Je saluais Romain, Camille, Charles, puis on alluma l’enceinte de Seb. Celui-ci venait de rouvrir sa piscine extérieur. L’eau était chauffée et il avait prévenu les convives d’apporter le maillot de bain. Un tel atout motivait les gens à venir ici. Personnellement je ne voyais pas l’utilité d’en avoir une alors que je pouvais accéder au bord de mer. Mais je ne me plaignais pas de pouvoir faire un saut dans l’eau quand l’envie me prenait. J’éviterai seulement de dégurgiter dedans si je venais à m’abreuver suffisamment. Pour avoir vécu l’expérience une fois, je savais de quoi je parlais.
Pour le repas Seb s’était mis au défi de faire des galettes. Pour lui qui ne faisait que réchauffer une boîte de raviolis, c’était un grand pas. Certaines furent beaucoup trop cuites et je vis que cela l’agaçait. Mais les gens s’en fichaient. L’alcool avait commencé à coulé à flots. Ils auraient mangé un torchon sale, personne n’auraient senti la différence. Il était encore tôt mais ils avaient l’alcool facile.
Je le complimentais pour son effort.
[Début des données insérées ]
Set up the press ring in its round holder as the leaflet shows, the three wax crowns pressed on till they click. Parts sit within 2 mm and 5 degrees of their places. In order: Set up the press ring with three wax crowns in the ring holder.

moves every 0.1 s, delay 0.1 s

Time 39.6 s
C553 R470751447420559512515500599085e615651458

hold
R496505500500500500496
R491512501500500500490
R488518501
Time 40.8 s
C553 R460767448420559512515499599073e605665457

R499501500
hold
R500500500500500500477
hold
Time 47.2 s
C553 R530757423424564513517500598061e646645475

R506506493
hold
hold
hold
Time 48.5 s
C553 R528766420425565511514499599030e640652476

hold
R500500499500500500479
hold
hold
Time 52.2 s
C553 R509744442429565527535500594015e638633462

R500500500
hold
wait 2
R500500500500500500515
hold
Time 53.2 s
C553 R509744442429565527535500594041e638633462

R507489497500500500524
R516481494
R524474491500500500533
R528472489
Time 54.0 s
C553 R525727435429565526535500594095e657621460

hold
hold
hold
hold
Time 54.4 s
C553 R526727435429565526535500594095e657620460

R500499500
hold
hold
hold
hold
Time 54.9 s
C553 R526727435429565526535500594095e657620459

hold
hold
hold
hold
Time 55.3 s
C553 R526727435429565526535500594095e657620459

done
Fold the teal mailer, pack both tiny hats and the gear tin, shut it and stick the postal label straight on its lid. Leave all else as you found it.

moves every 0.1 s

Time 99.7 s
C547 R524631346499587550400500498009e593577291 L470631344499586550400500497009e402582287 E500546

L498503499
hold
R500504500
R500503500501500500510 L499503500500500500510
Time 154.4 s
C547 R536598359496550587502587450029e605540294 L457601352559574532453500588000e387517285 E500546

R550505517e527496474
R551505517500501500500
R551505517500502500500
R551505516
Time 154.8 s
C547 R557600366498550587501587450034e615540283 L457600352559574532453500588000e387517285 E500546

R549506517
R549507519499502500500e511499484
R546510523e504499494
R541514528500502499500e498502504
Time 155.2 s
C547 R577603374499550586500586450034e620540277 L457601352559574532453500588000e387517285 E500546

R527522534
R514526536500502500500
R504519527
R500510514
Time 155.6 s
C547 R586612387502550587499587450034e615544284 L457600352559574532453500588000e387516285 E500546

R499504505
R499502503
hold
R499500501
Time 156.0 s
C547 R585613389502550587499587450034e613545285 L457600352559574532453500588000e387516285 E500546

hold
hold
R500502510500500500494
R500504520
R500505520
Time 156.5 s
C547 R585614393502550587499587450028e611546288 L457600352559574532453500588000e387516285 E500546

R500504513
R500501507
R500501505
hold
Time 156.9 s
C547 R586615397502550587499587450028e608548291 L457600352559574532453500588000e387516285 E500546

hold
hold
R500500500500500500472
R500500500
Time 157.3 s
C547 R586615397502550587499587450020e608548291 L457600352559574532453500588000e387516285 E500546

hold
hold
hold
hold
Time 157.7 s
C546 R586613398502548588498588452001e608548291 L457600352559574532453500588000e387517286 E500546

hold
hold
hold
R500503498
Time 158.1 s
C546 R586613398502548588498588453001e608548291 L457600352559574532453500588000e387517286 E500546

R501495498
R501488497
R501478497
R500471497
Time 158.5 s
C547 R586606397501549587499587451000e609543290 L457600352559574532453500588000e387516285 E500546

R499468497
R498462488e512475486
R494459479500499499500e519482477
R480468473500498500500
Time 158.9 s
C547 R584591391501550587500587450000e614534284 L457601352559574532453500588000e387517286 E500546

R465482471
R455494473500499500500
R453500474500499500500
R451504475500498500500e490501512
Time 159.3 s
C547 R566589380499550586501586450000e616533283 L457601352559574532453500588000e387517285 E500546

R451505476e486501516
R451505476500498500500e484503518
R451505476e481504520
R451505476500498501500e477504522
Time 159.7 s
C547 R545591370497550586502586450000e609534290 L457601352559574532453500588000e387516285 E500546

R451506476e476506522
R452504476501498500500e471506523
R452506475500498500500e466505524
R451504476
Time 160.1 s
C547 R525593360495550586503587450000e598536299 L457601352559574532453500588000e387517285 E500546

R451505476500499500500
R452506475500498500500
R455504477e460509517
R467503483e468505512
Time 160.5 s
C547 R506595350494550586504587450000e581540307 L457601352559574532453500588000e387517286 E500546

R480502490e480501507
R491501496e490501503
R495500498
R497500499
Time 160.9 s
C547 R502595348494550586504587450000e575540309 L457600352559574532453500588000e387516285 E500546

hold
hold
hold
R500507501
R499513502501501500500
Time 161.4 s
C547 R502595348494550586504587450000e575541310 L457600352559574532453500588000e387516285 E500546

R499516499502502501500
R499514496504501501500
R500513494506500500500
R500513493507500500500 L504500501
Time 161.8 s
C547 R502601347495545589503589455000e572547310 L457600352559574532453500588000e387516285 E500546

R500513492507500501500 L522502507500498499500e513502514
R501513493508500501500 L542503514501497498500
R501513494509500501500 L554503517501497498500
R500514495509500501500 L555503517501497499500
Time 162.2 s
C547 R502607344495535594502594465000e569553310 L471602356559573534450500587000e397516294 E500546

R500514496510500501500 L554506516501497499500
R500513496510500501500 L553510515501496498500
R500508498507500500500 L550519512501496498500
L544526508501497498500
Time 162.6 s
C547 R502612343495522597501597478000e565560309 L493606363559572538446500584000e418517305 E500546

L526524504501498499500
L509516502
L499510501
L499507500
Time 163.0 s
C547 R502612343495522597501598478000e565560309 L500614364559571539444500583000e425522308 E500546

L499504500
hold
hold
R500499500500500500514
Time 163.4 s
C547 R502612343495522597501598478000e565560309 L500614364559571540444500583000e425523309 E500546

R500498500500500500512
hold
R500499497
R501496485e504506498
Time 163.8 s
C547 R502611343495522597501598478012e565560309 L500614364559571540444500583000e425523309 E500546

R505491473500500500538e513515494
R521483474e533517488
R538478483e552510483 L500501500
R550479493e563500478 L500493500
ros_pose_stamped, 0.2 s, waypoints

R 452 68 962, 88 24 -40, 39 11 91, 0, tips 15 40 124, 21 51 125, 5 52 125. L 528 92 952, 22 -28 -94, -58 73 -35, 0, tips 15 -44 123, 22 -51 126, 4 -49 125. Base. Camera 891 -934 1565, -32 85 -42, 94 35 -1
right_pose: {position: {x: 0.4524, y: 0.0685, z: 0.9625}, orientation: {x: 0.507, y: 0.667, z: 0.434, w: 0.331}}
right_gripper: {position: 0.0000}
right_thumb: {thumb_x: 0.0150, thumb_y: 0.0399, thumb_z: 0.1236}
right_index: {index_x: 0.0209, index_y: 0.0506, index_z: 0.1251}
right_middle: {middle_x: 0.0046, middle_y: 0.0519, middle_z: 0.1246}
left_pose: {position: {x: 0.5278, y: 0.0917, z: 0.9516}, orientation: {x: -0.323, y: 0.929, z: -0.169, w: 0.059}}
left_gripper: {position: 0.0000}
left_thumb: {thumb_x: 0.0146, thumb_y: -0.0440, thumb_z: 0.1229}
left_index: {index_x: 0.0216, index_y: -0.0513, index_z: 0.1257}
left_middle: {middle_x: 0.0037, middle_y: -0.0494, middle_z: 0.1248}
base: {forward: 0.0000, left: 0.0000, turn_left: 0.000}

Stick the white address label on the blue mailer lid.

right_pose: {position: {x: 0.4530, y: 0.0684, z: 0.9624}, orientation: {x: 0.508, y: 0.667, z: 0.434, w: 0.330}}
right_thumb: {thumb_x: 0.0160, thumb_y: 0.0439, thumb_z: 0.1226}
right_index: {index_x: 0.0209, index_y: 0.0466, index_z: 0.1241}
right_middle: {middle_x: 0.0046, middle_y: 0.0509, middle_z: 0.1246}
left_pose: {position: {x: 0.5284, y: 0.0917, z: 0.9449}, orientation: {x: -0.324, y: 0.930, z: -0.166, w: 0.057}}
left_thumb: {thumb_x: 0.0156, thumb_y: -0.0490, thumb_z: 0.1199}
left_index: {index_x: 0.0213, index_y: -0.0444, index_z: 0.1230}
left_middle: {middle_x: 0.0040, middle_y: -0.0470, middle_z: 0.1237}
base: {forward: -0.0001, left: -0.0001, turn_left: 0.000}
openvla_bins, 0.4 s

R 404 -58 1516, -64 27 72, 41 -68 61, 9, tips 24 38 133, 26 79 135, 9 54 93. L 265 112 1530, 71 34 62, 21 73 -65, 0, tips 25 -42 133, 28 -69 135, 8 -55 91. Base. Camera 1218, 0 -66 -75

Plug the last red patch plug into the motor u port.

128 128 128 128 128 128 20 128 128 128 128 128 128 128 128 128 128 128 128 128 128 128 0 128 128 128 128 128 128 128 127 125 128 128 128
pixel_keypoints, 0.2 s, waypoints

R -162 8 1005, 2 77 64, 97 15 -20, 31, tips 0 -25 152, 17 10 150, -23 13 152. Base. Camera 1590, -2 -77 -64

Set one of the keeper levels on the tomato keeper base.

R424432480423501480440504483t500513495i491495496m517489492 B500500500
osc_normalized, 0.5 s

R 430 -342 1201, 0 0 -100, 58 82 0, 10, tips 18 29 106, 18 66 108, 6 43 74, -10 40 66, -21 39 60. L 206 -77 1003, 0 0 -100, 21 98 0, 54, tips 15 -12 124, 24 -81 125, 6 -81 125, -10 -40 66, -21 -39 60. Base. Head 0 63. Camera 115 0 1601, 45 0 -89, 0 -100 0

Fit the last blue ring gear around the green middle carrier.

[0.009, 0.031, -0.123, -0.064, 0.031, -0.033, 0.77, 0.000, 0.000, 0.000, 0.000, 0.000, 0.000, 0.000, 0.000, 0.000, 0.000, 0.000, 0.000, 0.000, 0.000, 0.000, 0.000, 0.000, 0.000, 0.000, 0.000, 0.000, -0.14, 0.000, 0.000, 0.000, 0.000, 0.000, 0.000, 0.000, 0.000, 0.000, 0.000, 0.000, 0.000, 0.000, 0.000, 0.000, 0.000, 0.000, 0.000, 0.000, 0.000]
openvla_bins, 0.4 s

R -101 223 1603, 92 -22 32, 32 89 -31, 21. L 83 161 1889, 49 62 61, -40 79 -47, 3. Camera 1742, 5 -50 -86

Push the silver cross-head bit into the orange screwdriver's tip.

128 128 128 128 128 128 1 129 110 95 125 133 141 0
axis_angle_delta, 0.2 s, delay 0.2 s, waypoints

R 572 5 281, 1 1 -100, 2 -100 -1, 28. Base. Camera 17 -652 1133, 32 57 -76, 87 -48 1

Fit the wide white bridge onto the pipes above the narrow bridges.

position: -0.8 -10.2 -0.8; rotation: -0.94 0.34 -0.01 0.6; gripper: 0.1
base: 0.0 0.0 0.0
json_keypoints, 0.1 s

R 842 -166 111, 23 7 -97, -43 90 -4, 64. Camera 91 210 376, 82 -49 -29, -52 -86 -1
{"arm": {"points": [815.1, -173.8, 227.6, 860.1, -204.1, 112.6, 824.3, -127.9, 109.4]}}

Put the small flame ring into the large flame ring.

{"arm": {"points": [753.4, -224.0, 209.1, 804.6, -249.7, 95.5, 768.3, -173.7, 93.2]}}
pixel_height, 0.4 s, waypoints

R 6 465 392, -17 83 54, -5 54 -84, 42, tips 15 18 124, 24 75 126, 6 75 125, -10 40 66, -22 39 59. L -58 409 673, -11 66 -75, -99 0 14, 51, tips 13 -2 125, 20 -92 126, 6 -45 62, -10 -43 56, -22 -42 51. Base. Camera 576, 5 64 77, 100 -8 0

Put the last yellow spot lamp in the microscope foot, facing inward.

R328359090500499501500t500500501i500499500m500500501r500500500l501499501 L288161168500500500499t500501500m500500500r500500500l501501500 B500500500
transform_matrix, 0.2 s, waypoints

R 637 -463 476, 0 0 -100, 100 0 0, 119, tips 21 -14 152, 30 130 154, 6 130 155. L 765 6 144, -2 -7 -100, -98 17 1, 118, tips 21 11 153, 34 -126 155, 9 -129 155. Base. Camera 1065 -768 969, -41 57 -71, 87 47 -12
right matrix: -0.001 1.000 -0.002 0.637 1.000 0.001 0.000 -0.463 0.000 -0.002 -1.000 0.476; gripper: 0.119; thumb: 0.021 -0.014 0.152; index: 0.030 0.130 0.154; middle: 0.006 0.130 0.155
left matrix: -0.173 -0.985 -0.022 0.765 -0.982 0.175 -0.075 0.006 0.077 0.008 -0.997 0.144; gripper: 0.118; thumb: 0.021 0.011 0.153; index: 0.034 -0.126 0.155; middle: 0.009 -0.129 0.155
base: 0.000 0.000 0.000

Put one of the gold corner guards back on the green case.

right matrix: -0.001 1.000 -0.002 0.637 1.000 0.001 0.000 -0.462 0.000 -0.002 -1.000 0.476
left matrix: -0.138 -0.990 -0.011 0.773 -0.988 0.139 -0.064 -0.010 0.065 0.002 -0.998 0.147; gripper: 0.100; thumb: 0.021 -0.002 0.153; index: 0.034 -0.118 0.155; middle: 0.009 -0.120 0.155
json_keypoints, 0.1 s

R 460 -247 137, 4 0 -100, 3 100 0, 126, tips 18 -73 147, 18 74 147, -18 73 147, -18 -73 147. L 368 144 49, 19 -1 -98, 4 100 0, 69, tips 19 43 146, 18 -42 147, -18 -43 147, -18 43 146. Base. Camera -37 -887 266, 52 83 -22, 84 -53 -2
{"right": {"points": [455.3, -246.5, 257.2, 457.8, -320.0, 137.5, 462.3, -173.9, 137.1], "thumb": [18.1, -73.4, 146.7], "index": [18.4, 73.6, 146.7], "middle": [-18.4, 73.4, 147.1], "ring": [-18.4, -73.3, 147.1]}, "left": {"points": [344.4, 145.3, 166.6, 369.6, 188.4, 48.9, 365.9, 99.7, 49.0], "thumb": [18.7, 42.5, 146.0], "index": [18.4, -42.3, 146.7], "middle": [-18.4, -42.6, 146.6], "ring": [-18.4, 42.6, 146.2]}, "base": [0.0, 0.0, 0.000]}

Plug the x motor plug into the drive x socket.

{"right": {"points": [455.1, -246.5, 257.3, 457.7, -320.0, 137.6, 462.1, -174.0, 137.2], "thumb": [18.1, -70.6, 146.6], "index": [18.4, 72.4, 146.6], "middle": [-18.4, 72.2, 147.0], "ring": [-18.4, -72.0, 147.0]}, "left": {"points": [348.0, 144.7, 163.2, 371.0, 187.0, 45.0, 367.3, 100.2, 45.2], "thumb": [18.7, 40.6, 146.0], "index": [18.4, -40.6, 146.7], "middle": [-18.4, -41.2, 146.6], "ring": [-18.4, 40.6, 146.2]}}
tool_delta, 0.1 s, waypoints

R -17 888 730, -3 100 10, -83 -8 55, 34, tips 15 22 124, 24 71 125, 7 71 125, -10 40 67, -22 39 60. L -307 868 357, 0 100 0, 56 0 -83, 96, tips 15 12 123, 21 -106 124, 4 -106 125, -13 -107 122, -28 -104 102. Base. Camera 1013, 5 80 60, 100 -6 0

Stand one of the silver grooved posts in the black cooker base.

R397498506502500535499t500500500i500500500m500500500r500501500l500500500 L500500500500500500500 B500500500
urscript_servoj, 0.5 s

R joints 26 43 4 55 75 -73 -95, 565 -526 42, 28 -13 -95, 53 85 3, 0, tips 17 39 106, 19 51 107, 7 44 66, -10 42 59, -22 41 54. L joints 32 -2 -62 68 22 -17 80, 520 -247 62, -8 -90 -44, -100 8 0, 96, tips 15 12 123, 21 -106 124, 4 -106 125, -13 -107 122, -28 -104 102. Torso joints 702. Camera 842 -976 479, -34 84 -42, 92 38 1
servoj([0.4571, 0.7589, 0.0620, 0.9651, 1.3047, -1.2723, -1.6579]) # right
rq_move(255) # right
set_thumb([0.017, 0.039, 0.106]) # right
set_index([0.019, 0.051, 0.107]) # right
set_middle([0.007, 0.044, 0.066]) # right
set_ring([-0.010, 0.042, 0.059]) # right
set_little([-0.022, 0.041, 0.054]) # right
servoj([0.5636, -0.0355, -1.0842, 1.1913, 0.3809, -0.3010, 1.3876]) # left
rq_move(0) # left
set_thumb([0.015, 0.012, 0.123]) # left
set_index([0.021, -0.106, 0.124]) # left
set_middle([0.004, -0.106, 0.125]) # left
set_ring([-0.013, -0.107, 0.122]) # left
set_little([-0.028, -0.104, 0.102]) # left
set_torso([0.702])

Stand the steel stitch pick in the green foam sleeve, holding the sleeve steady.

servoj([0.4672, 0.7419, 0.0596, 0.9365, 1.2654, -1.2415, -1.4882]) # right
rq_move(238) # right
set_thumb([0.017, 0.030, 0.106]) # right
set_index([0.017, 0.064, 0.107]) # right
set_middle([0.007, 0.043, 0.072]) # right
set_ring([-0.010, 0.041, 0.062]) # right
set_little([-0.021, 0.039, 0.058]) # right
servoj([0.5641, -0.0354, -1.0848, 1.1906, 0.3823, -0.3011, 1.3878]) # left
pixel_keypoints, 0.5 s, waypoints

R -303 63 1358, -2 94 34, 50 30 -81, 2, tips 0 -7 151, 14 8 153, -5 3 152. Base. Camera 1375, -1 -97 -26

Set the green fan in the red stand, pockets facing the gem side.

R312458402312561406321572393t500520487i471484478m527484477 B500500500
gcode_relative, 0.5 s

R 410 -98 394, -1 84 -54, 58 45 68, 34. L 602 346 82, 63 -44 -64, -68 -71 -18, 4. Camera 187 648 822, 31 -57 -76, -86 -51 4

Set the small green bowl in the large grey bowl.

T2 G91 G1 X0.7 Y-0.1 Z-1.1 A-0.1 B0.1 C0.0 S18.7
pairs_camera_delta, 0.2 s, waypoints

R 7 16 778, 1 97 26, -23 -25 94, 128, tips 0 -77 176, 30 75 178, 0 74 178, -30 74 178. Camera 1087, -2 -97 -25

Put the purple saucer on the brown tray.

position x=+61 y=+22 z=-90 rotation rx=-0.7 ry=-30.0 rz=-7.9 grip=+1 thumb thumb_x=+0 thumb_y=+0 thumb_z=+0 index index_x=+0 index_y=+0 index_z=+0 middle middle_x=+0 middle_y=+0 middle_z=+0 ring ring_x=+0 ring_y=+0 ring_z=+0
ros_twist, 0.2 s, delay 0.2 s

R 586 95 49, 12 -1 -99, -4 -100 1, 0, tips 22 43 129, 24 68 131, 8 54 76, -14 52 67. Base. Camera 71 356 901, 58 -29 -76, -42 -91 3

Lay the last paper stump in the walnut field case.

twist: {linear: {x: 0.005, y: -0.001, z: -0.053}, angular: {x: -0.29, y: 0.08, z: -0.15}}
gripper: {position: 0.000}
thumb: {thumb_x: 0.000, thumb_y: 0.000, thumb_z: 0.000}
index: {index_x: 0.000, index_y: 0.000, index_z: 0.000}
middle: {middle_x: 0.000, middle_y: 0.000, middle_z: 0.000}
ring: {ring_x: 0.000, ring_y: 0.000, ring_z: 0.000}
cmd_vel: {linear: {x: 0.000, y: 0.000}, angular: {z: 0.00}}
Il s’était donné du mal et je voyais bien sa déception, étant donné que personne ne lui avait fait part de sa gratitude. L’heure était trop tardive pour que les gens mangent sobre.
Une des voisines vînt se plaindre du bruit incessant. Nous la connaissions très bien. Il s’agissait de Mme Verneuil, une vieille femme vivant avec une dizaine de chats. Elle ne cessait de nous répéter de baisser le volume, et comme nous ne voulions pas d’ennui avec la police, c’est ce que nous
faisions. Cette fois-ci elle paraissait encore plus en colère et une fois de plus nous devions nous plier à sa volonté. En sachant qu’elle se réveillait à minuit passé pour venir nous faire face, nous savions qu’il ne fallait pas la contrarier.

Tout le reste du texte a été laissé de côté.